You nailed it jaz -- The work had already been done adding the choke, low voltage DC supply, new SS rectifiers, etc., etc., and it simply would have meant tearing all of that out and rebuilding it again on a new chassis, for a lot more work.
From the standpoint of the umbilical, using that approach would have saved only one lone conductor in it to achieve the same operation as achieved with the existing approach, so either approach is basically a wash from that standpoint. So what would that approach have produced?
Solving hum problems means following the well established process of ensuring good lead dress, shielding, ground systems, low noise tubes, power supply filtering, and even potentially modifying the design to have the small signal tube heaters operate from a DC source -- and that is exactly the process that was followed here as well. Invariably, the problem is completely solved at some point in that mix or if not, then some point was not adequately addressed in that mix.
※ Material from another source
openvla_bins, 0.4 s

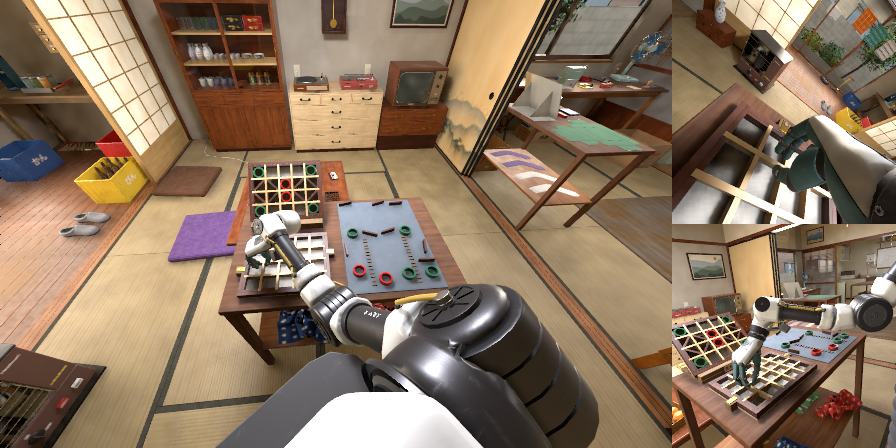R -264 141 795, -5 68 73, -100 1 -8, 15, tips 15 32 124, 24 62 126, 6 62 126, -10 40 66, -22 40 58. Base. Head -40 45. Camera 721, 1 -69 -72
Ultimately, that's exactly what happened here, where the inadequacy was in shielding. But we always think of that in terms of cables, lead dress, or maybe missing covers. We'd never think of it in terms of the final effort required here, as such large scale noise control measures surely would have been taken care of at the design level, right? Except that in this case, that's EXACTLY where the biggest compromises were made. There was simply no place to run to get away from the contamination produced by the compromised power transformer. The only option left then was if the circuits could not be moved far enough away from the transformer, then move the transformer away from the circuits. Since all of the other noise reduction efforts had already been done, shielding from the power transformer -- as opposed to from the power supply proper -- was all that was required to finish the job.
In this case then, removing the entire power supply would have gained virtually nothing, other than to produce more work, and conformity to a typical "understanding" of the way such things are done. On the down side however, remoting the entire power supply would have made for a much larger power supply unit, than can be had by simply remoting just the power transformer itself.
So the answer then was shielding the power transformer, rather than the power supply. Isn't this exactly what other manufacturers did in providing complete end bell and Faraday Shielding transformer construction, and mounting the transformer on top of rather than through the chassis, which was often made of much lower magnetically active material? I've effectively accomplished the same thing here, by using space as the shielding tool. Since the transformer itself was the only noise source left, removing just that component then was just as effective as if the entire supply had been removed as well.